Additionally, the best practice recommendations provide some topics for reporters to consider when they are covering the implementation and use of EHRs at local hospitals and medical groups. These include:

  • What is the governance oversight in selecting and implementing an EHR system? What is the method for personnel to report health IT safety hazards?
  • How are staff and clinicians trained on the systems, and is there ample time set aside for this training?
  • Were developers allowed to observe clinician workflows for optimal design, and did personnel have input into design decisions?

Ongoing safety challenges with EHRs can occur with data entry, alerts, visual display, information availability, interoperability, system automation and defaults, according to the report.

For instance, a wrong time or date default in the EHR can cause a delay in medication dosing for a hospitalized patient.  Or, if a patient allergy is documented in the EHR as free text instead of encoded text, an alert may not pop up when an attending physician orders a medication the patient is allergic to, according to the report.

Typically, these usability problems only become obvious after-market, meaning after the product is made and installed at hospitals. Additionally, hospitals frequently request customizations to the EHR, which may not have been tested by the vendors, according to the report.

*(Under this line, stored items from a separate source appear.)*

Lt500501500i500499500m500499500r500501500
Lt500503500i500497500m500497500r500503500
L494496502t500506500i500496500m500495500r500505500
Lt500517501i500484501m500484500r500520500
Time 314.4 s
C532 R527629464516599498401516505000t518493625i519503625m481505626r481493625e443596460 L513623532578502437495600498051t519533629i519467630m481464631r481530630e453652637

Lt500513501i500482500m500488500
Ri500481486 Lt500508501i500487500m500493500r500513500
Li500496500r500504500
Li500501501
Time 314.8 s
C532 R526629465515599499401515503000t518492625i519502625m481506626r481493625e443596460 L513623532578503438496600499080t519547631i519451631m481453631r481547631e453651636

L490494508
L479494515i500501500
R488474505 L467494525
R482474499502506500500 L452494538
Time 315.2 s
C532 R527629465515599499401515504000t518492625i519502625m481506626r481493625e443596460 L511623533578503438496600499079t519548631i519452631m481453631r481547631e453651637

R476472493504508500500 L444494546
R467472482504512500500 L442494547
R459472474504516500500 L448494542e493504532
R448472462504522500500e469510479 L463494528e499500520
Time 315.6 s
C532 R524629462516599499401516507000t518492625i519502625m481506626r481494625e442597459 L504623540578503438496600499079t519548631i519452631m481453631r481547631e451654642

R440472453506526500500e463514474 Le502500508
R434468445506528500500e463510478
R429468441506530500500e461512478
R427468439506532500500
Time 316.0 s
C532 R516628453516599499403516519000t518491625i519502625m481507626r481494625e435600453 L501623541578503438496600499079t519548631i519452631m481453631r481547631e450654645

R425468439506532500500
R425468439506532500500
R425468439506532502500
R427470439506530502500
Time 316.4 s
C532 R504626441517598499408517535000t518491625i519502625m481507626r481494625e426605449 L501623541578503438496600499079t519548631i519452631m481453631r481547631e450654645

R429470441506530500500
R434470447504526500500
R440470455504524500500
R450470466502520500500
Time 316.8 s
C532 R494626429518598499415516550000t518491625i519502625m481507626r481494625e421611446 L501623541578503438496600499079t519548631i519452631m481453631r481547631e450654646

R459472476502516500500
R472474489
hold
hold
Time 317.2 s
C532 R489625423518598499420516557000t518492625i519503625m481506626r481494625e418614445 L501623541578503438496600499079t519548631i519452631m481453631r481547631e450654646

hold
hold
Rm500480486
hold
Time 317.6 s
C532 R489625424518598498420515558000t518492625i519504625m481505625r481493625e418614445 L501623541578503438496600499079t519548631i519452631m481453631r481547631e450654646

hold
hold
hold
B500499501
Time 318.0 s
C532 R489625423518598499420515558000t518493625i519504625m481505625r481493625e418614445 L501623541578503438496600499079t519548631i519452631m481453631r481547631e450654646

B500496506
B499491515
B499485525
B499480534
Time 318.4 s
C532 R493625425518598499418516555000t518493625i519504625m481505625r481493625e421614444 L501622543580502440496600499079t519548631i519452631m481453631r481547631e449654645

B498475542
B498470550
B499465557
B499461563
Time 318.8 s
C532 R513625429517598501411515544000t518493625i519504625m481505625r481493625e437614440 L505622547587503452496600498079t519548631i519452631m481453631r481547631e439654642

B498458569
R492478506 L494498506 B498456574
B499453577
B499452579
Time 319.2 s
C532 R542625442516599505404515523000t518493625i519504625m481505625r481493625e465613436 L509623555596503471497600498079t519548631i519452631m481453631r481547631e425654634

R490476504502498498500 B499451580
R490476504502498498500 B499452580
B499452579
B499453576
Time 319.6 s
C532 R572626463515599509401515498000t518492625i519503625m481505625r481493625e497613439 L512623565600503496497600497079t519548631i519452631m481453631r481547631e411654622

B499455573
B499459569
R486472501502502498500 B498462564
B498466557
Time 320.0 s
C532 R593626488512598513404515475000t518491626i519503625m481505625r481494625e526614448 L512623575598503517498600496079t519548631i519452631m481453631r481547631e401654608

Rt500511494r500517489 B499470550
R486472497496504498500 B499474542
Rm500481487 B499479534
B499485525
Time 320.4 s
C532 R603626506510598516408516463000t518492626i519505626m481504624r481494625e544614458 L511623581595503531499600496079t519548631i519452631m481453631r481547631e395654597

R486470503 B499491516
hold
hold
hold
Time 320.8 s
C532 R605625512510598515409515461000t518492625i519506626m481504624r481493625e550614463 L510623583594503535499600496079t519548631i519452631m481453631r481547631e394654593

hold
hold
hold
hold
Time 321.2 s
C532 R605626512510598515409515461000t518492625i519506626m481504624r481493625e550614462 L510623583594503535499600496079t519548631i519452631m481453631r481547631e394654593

The report authors recommend voluntary criteria for EHR developers and health care providers to improve usability and safety.

The report offers “immediate steps that hospitals and health care software vendors can take to protect patients from unforeseen hazards and help ensure that EHRs can reach their full potential to transform health care,“ wrote Ben Moscovitch, project director of Health IT at Pew in a related article.

A number of efforts are underway to resolve the challenges around technology and patient harm, including the Partnership for Health IT Patient Safety. The 21st Century Cures Act of 2016 requires the development of voluntary certification criteria for pediatric EHRs by the end of 2018. The Office of the National Coordinator for Health Information Technology (ONC) is expected to release the criteria this fall.